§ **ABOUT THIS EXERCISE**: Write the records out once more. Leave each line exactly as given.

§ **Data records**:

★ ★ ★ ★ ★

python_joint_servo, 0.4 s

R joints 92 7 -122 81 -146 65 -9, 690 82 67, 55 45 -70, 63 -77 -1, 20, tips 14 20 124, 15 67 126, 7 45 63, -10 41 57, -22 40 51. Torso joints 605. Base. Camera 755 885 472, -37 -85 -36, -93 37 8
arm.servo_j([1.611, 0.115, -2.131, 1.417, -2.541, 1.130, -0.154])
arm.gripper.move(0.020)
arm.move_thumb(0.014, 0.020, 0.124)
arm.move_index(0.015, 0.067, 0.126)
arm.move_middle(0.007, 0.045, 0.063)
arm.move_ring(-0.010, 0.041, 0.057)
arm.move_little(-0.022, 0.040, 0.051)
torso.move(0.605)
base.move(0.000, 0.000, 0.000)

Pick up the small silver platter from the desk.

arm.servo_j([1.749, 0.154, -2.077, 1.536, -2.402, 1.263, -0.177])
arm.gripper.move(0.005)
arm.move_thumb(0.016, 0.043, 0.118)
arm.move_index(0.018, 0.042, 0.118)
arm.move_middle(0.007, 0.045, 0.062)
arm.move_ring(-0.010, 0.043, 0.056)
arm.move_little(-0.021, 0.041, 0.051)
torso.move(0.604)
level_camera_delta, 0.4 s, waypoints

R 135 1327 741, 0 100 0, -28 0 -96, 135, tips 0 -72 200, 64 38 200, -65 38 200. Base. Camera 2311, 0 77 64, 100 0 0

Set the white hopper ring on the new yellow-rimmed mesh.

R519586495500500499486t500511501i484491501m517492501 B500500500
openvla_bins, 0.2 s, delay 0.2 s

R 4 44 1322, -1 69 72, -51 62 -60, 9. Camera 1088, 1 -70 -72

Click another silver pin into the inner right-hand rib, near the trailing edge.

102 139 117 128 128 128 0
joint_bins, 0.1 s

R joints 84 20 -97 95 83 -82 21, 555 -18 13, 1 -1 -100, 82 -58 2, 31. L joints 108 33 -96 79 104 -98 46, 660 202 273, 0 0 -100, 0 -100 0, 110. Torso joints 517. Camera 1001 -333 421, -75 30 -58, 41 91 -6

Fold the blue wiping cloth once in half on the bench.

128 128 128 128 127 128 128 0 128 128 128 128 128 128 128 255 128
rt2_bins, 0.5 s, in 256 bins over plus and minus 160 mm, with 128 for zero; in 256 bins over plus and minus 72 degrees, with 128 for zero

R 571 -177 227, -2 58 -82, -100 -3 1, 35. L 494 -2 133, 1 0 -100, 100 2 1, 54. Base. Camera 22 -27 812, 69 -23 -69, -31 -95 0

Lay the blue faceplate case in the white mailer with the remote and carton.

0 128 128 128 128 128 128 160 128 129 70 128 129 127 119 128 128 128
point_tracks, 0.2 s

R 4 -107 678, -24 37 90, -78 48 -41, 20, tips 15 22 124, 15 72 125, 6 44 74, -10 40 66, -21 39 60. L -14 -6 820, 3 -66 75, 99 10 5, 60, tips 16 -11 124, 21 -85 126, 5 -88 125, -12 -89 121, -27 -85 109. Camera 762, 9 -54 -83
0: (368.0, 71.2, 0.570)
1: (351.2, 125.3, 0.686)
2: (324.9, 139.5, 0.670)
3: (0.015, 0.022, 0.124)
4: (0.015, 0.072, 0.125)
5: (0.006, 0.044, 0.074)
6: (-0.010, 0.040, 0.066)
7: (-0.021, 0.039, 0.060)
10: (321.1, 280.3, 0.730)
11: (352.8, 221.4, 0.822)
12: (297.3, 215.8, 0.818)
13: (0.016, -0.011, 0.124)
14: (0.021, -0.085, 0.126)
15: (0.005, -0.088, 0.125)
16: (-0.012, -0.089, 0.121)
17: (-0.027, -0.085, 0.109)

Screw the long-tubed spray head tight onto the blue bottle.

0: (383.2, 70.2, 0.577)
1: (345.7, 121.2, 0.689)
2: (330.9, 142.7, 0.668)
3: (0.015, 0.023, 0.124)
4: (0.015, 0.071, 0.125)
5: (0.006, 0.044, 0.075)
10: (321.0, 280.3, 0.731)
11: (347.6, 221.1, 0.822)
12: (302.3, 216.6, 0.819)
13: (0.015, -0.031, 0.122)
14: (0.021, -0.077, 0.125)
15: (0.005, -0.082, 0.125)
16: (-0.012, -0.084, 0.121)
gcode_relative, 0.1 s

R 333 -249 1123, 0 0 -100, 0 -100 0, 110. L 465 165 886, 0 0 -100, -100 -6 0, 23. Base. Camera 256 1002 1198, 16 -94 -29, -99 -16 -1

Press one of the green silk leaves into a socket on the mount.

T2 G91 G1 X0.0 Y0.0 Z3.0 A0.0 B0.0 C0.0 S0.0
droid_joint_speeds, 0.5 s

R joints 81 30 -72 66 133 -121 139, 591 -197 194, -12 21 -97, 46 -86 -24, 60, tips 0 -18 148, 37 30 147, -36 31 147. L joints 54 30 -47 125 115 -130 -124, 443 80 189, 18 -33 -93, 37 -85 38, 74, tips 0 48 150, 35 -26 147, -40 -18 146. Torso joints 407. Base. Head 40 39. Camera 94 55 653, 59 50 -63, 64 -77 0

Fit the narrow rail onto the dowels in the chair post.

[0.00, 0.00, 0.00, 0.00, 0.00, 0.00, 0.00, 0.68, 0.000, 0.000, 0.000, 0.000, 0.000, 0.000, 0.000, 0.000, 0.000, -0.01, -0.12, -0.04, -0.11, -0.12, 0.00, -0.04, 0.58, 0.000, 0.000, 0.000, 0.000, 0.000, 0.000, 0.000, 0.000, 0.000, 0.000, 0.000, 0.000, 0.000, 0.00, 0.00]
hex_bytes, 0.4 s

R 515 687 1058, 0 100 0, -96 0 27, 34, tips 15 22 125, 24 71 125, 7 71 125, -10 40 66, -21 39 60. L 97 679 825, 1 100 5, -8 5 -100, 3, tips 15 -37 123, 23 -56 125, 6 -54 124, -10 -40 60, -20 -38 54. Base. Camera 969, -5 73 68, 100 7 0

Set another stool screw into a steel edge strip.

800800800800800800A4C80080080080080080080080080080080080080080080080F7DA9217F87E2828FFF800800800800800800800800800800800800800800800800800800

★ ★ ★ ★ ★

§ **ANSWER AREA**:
python_joint_servo, 0.4 s

R joints 92 7 -122 81 -146 65 -9, 690 82 67, 55 45 -70, 63 -77 -1, 20, tips 14 20 124, 15 67 126, 7 45 63, -10 41 57, -22 40 51. Torso joints 605. Base. Camera 755 885 472, -37 -85 -36, -93 37 8
arm.servo_j([1.611, 0.115, -2.131, 1.417, -2.541, 1.130, -0.154])
arm.gripper.move(0.020)
arm.move_thumb(0.014, 0.020, 0.124)
arm.move_index(0.015, 0.067, 0.126)
arm.move_middle(0.007, 0.045, 0.063)
arm.move_ring(-0.010, 0.041, 0.057)
arm.move_little(-0.022, 0.040, 0.051)
torso.move(0.605)
base.move(0.000, 0.000, 0.000)

Pick up the small silver platter from the desk.

arm.servo_j([1.749, 0.154, -2.077, 1.536, -2.402, 1.263, -0.177])
arm.gripper.move(0.005)
arm.move_thumb(0.016, 0.043, 0.118)
arm.move_index(0.018, 0.042, 0.118)
arm.move_middle(0.007, 0.045, 0.062)
arm.move_ring(-0.010, 0.043, 0.056)
arm.move_little(-0.021, 0.041, 0.051)
torso.move(0.604)
level_camera_delta, 0.4 s, waypoints

R 135 1327 741, 0 100 0, -28 0 -96, 135, tips 0 -72 200, 64 38 200, -65 38 200. Base. Camera 2311, 0 77 64, 100 0 0

Set the white hopper ring on the new yellow-rimmed mesh.

R519586495500500499486t500511501i484491501m517492501 B500500500
openvla_bins, 0.2 s, delay 0.2 s

R 4 44 1322, -1 69 72, -51 62 -60, 9. Camera 1088, 1 -70 -72

Click another silver pin into the inner right-hand rib, near the trailing edge.

102 139 117 128 128 128 0
joint_bins, 0.1 s

R joints 84 20 -97 95 83 -82 21, 555 -18 13, 1 -1 -100, 82 -58 2, 31. L joints 108 33 -96 79 104 -98 46, 660 202 273, 0 0 -100, 0 -100 0, 110. Torso joints 517. Camera 1001 -333 421, -75 30 -58, 41 91 -6

Fold the blue wiping cloth once in half on the bench.

128 128 128 128 127 128 128 0 128 128 128 128 128 128 128 255 128
rt2_bins, 0.5 s, in 256 bins over plus and minus 160 mm, with 128 for zero; in 256 bins over plus and minus 72 degrees, with 128 for zero

R 571 -177 227, -2 58 -82, -100 -3 1, 35. L 494 -2 133, 1 0 -100, 100 2 1, 54. Base. Camera 22 -27 812, 69 -23 -69, -31 -95 0

Lay the blue faceplate case in the white mailer with the remote and carton.

0 128 128 128 128 128 128 160 128 129 70 128 129 127 119 128 128 128
point_tracks, 0.2 s

R 4 -107 678, -24 37 90, -78 48 -41, 20, tips 15 22 124, 15 72 125, 6 44 74, -10 40 66, -21 39 60. L -14 -6 820, 3 -66 75, 99 10 5, 60, tips 16 -11 124, 21 -85 126, 5 -88 125, -12 -89 121, -27 -85 109. Camera 762, 9 -54 -83
0: (368.0, 71.2, 0.570)
1: (351.2, 125.3, 0.686)
2: (324.9, 139.5, 0.670)
3: (0.015, 0.022, 0.124)
4: (0.015, 0.072, 0.125)
5: (0.006, 0.044, 0.074)
6: (-0.010, 0.040, 0.066)
7: (-0.021, 0.039, 0.060)
10: (321.1, 280.3, 0.730)
11: (352.8, 221.4, 0.822)
12: (297.3, 215.8, 0.818)
13: (0.016, -0.011, 0.124)
14: (0.021, -0.085, 0.126)
15: (0.005, -0.088, 0.125)
16: (-0.012, -0.089, 0.121)
17: (-0.027, -0.085, 0.109)

Screw the long-tubed spray head tight onto the blue bottle.

0: (383.2, 70.2, 0.577)
1: (345.7, 121.2, 0.689)
2: (330.9, 142.7, 0.668)
3: (0.015, 0.023, 0.124)
4: (0.015, 0.071, 0.125)
5: (0.006, 0.044, 0.075)
10: (321.0, 280.3, 0.731)
11: (347.6, 221.1, 0.822)
12: (302.3, 216.6, 0.819)
13: (0.015, -0.031, 0.122)
14: (0.021, -0.077, 0.125)
15: (0.005, -0.082, 0.125)
16: (-0.012, -0.084, 0.121)
gcode_relative, 0.1 s

R 333 -249 1123, 0 0 -100, 0 -100 0, 110. L 465 165 886, 0 0 -100, -100 -6 0, 23. Base. Camera 256 1002 1198, 16 -94 -29, -99 -16 -1

Press one of the green silk leaves into a socket on the mount.

T2 G91 G1 X0.0 Y0.0 Z3.0 A0.0 B0.0 C0.0 S0.0
droid_joint_speeds, 0.5 s

R joints 81 30 -72 66 133 -121 139, 591 -197 194, -12 21 -97, 46 -86 -24, 60, tips 0 -18 148, 37 30 147, -36 31 147. L joints 54 30 -47 125 115 -130 -124, 443 80 189, 18 -33 -93, 37 -85 38, 74, tips 0 48 150, 35 -26 147, -40 -18 146. Torso joints 407. Base. Head 40 39. Camera 94 55 653, 59 50 -63, 64 -77 0

Fit the narrow rail onto the dowels in the chair post.

[0.00, 0.00, 0.00, 0.00, 0.00, 0.00, 0.00, 0.68, 0.000, 0.000, 0.000, 0.000, 0.000, 0.000, 0.000, 0.000, 0.000, -0.01, -0.12, -0.04, -0.11, -0.12, 0.00, -0.04, 0.58, 0.000, 0.000, 0.000, 0.000, 0.000, 0.000, 0.000, 0.000, 0.000, 0.000, 0.000, 0.000, 0.000, 0.00, 0.00]
hex_bytes, 0.4 s

R 515 687 1058, 0 100 0, -96 0 27, 34, tips 15 22 125, 24 71 125, 7 71 125, -10 40 66, -21 39 60. L 97 679 825, 1 100 5, -8 5 -100, 3, tips 15 -37 123, 23 -56 125, 6 -54 124, -10 -40 60, -20 -38 54. Base. Camera 969, -5 73 68, 100 7 0

Set another stool screw into a steel edge strip.

800800800800800800A4C80080080080080080080080080080080080080080080080F7DA9217F87E2828FFF800800800800800800800800800800800800800800800800800800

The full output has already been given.